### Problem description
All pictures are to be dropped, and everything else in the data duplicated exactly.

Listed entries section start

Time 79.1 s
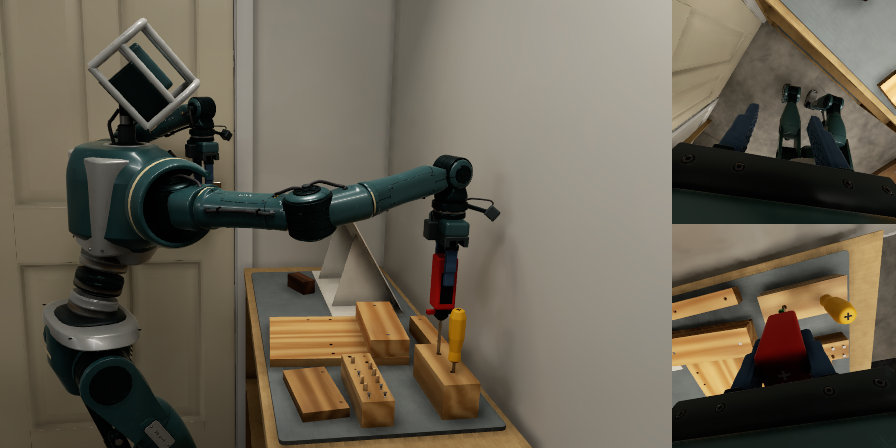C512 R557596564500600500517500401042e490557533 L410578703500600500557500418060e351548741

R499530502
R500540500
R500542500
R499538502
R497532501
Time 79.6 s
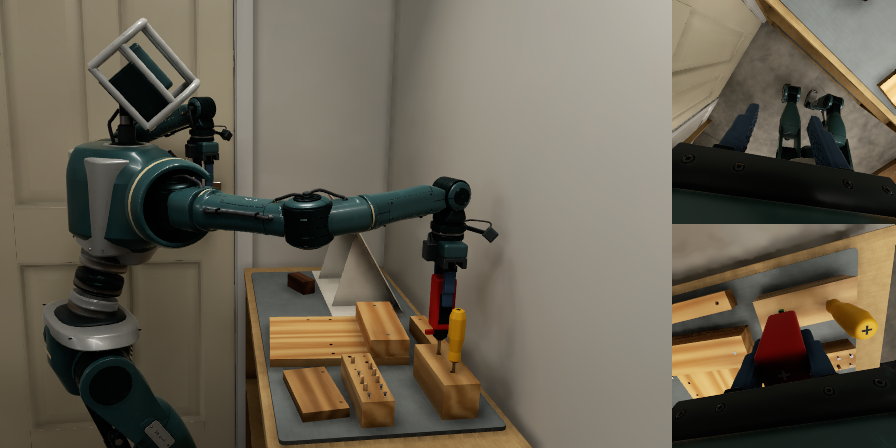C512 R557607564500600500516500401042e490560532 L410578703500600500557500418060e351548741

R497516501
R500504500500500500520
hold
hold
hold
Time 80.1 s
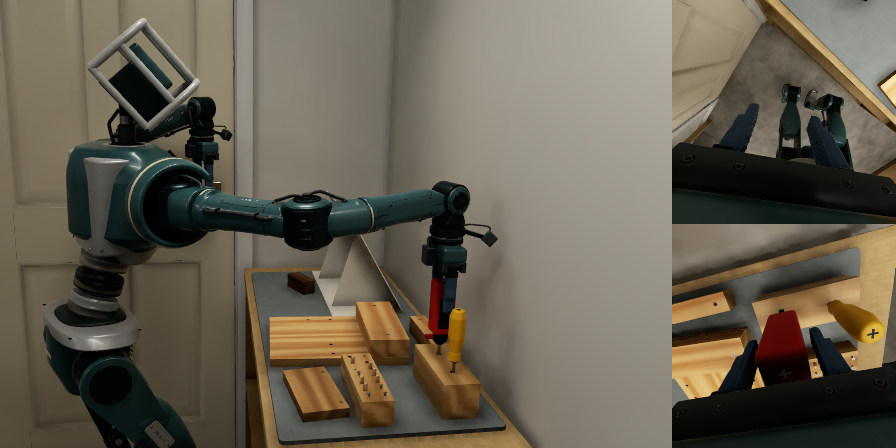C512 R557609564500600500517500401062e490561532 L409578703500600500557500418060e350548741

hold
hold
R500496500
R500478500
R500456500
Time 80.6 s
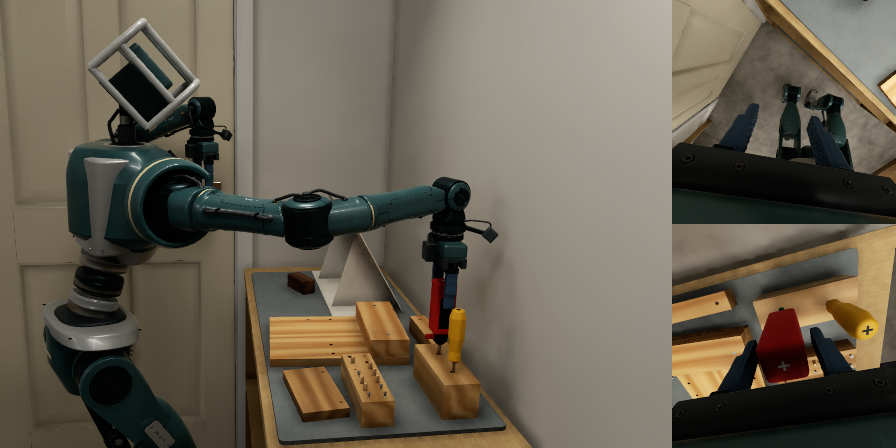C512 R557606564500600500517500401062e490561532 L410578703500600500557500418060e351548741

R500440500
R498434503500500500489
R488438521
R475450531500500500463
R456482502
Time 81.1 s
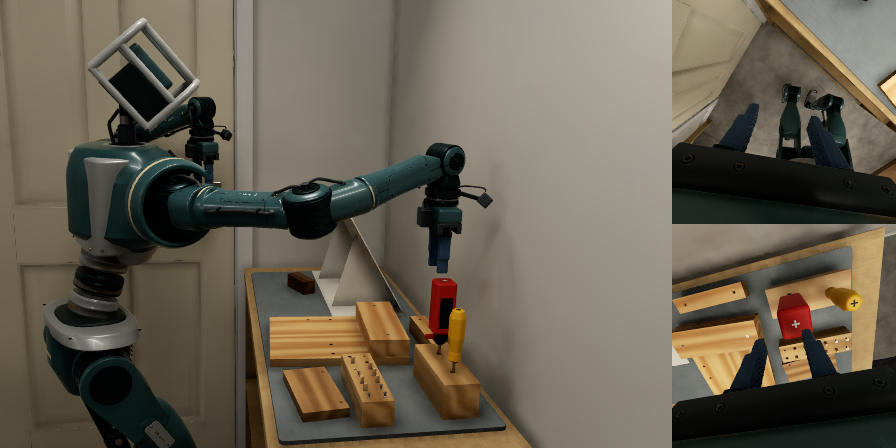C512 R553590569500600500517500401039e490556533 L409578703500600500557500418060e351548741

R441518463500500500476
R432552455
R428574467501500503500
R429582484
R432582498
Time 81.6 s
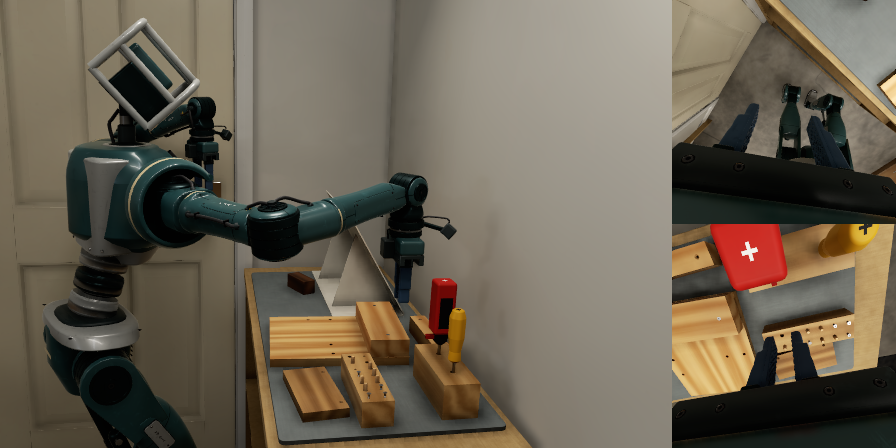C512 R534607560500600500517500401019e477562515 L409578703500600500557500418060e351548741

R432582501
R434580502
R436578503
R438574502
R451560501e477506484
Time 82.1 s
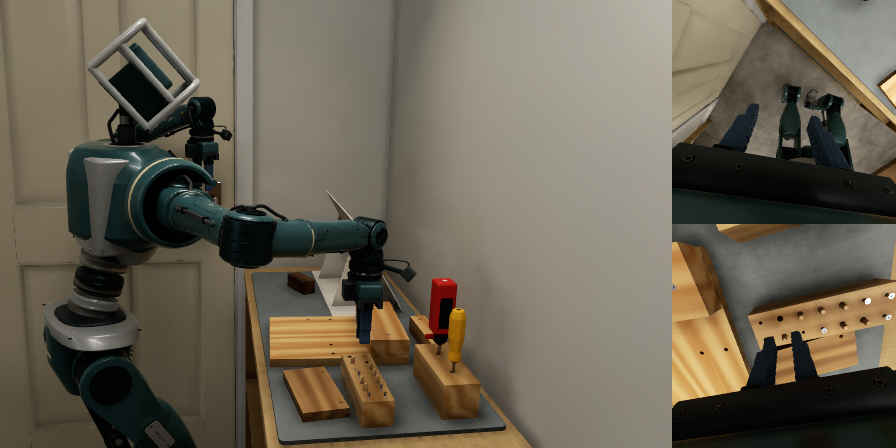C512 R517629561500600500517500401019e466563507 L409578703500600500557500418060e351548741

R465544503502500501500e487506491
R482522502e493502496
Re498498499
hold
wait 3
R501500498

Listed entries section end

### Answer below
Time 79.1 s
C512 R557596564500600500517500401042e490557533 L410578703500600500557500418060e351548741

R499530502
R500540500
R500542500
R499538502
R497532501
Time 79.6 s
C512 R557607564500600500516500401042e490560532 L410578703500600500557500418060e351548741

R497516501
R500504500500500500520
hold
hold
hold
Time 80.1 s
C512 R557609564500600500517500401062e490561532 L409578703500600500557500418060e350548741

hold
hold
R500496500
R500478500
R500456500
Time 80.6 s
C512 R557606564500600500517500401062e490561532 L410578703500600500557500418060e351548741

R500440500
R498434503500500500489
R488438521
R475450531500500500463
R456482502
Time 81.1 s
C512 R553590569500600500517500401039e490556533 L409578703500600500557500418060e351548741

R441518463500500500476
R432552455
R428574467501500503500
R429582484
R432582498
Time 81.6 s
C512 R534607560500600500517500401019e477562515 L409578703500600500557500418060e351548741

R432582501
R434580502
R436578503
R438574502
R451560501e477506484
Time 82.1 s
C512 R517629561500600500517500401019e466563507 L409578703500600500557500418060e351548741

R465544503502500501500e487506491
R482522502e493502496
Re498498499
hold
wait 3
R501500498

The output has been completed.